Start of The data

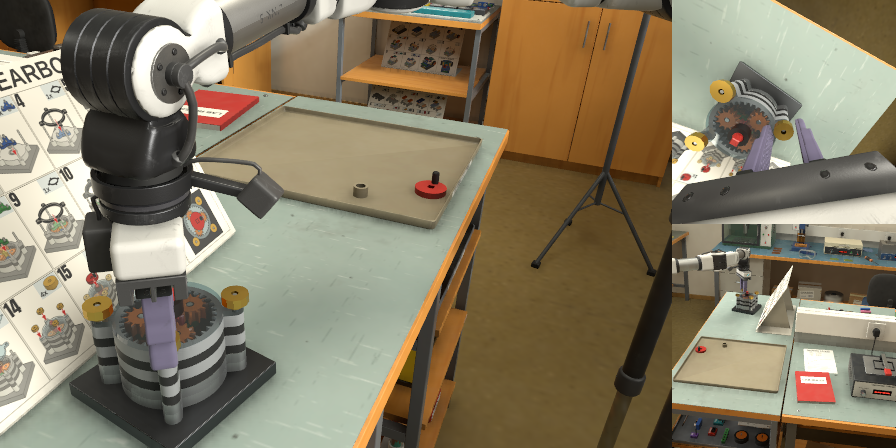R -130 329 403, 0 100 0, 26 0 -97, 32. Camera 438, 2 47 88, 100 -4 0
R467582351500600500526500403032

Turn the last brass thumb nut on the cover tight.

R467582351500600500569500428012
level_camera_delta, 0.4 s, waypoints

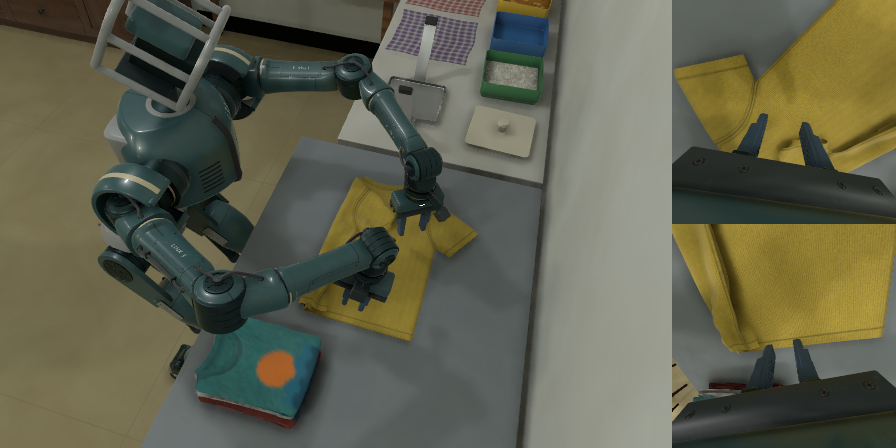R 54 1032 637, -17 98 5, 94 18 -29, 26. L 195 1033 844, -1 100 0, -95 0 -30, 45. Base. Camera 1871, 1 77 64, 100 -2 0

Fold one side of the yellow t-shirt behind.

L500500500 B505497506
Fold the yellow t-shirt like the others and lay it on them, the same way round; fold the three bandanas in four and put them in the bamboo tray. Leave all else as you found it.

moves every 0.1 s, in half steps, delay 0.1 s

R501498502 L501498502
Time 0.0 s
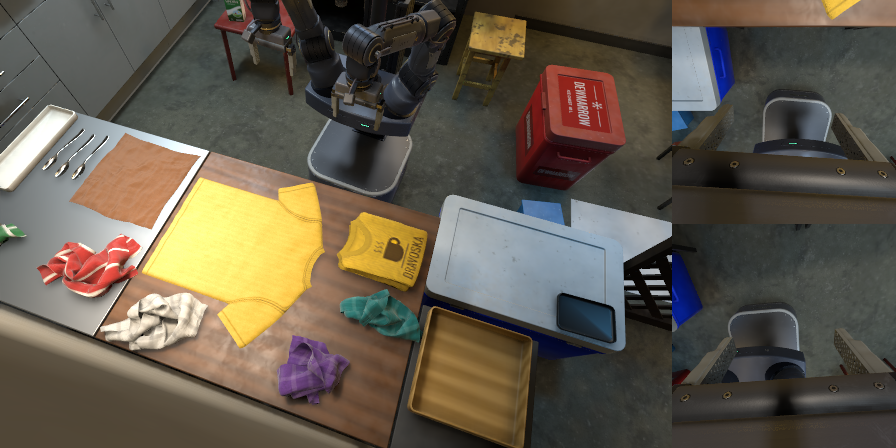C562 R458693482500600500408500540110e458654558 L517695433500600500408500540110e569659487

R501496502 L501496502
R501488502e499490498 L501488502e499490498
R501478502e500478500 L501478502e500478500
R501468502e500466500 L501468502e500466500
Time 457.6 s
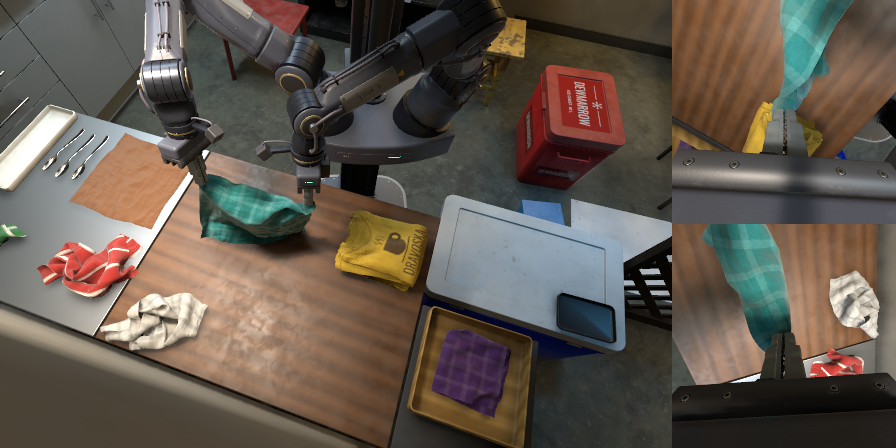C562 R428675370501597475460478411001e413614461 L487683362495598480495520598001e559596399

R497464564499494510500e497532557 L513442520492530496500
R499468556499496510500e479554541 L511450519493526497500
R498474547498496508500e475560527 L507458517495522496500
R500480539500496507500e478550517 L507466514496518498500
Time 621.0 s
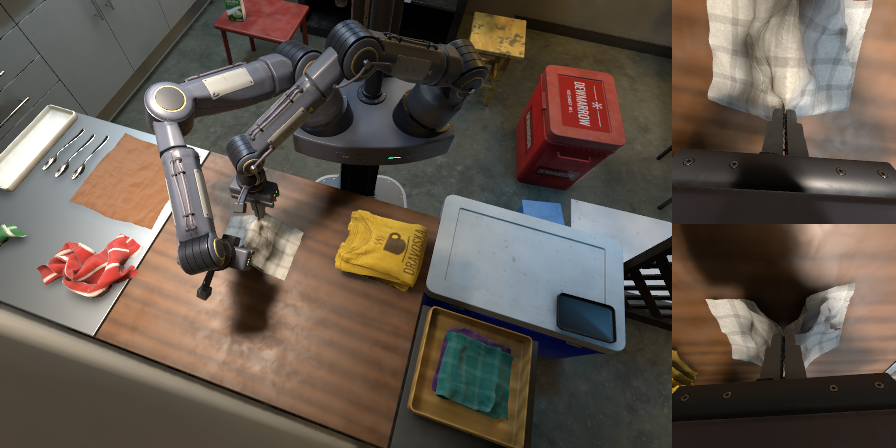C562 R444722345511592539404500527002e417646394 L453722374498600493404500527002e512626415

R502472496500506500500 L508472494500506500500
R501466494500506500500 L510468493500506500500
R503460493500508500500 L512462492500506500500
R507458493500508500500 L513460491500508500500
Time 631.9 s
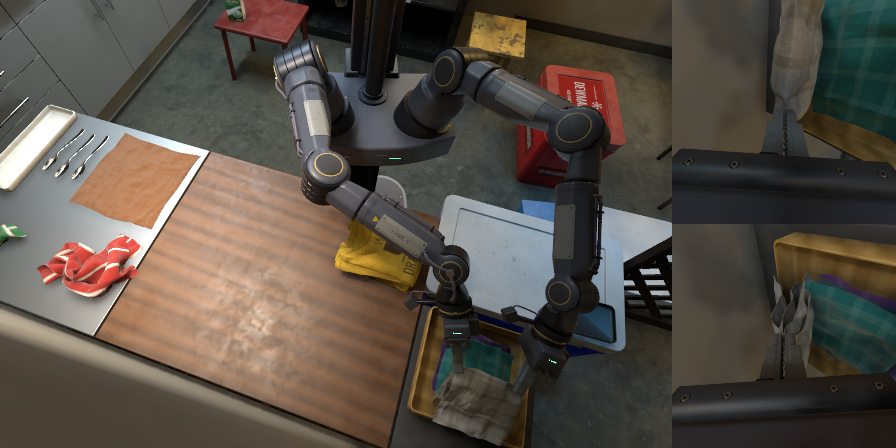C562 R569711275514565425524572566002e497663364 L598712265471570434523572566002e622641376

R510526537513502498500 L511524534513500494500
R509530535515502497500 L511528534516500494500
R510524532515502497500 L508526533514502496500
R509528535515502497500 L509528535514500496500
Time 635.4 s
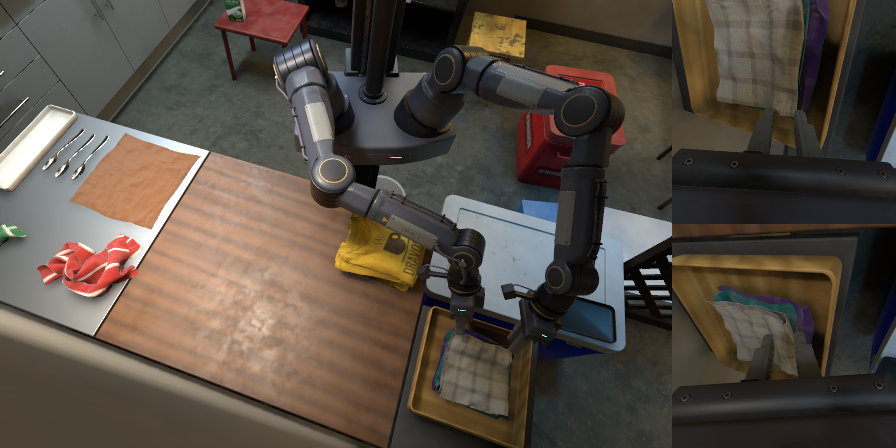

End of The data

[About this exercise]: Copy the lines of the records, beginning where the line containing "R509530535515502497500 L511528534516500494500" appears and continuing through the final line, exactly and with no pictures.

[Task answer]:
R509530535515502497500 L511528534516500494500
R510524532515502497500 L508526533514502496500
R509528535515502497500 L509528535514500496500
Time 635.4 s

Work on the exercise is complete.